Genetec pone la privacy e la sicurezza informatica al centro del proprio processo di R&D, con lo scopo di rendere sicuri i sistemi e le reti, fornendo gli strumenti e le funzionalità che permettono al cliente finale di tutelare l’investimento fatto. Gianluca Mauriello, Regional Sales Manager Italia di Genetec, parla dell'approccio di Genetec al problema della cybersecurity dei sistemi di sicurezza fisica.

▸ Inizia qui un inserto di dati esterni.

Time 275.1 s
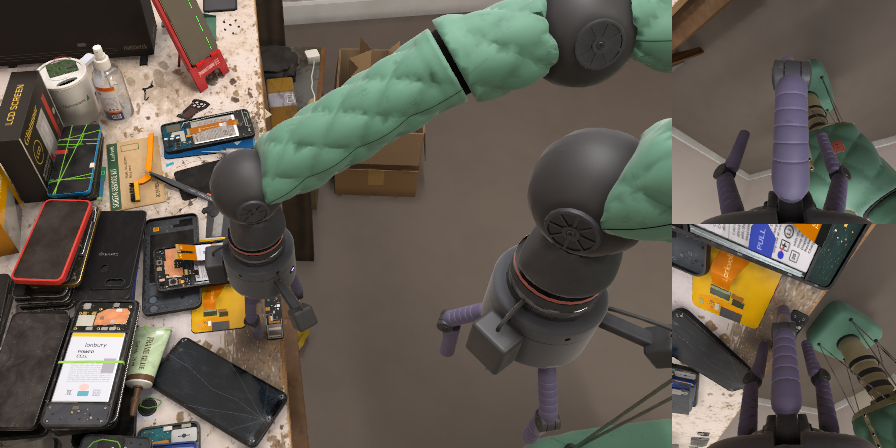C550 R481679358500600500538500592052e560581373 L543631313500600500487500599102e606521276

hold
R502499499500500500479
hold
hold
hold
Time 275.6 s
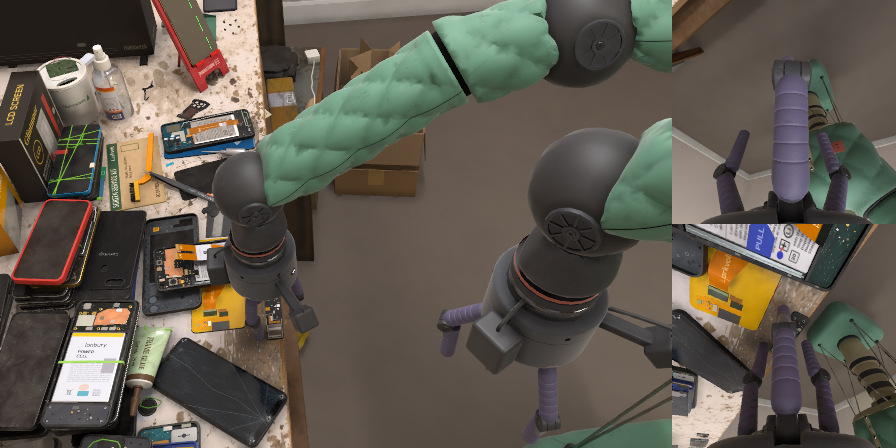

L’aumento della consapevolezza da parte degli utilizzatori finali dei rischi cyber dei dispositivi in rete riporta l’attenzione sulle garanzie offerte dai produttori in materia di “security by design”. Qual è la linea di Genetec su questo tema?
Genetec pone la privacy e la sicurezza informatica al centro del proprio processo di R&D, con lo scopo di rendere sicuri i sistemi e le reti. Inoltre, forniamo gli strumenti e le funzionalità che permettono al cliente finale di tutelare l’investimento fatto. Ad esempio, i nostri sistemi avvisano l’amministratore quando rilevano che il firmware di un dispositivo non è aggiornato e permettono sia di aggiornarlo dalla piattaforma di gestione, che di conoscere costantemente il livello di sicurezza in base a come è configurato il sistema. Le nostre misure integrate di privacy e cybersicurezza includono vari livelli di difesa come la crittografia, l’autenticazione multi-layer e le autorizzazioni. Le nostre soluzioni permettono inoltre di oscurare le identità degli individui in video, di automatizzare le politiche di conservazione dati e condividere in modo sicuro le informazioni durante le indagini. Dal dispositivo all’applicazione client, queste funzionalità garantiscono una protezione dalle minacce informatiche e dall’accesso non autorizzato, assicurando al contempo il rispetto costante della privacy...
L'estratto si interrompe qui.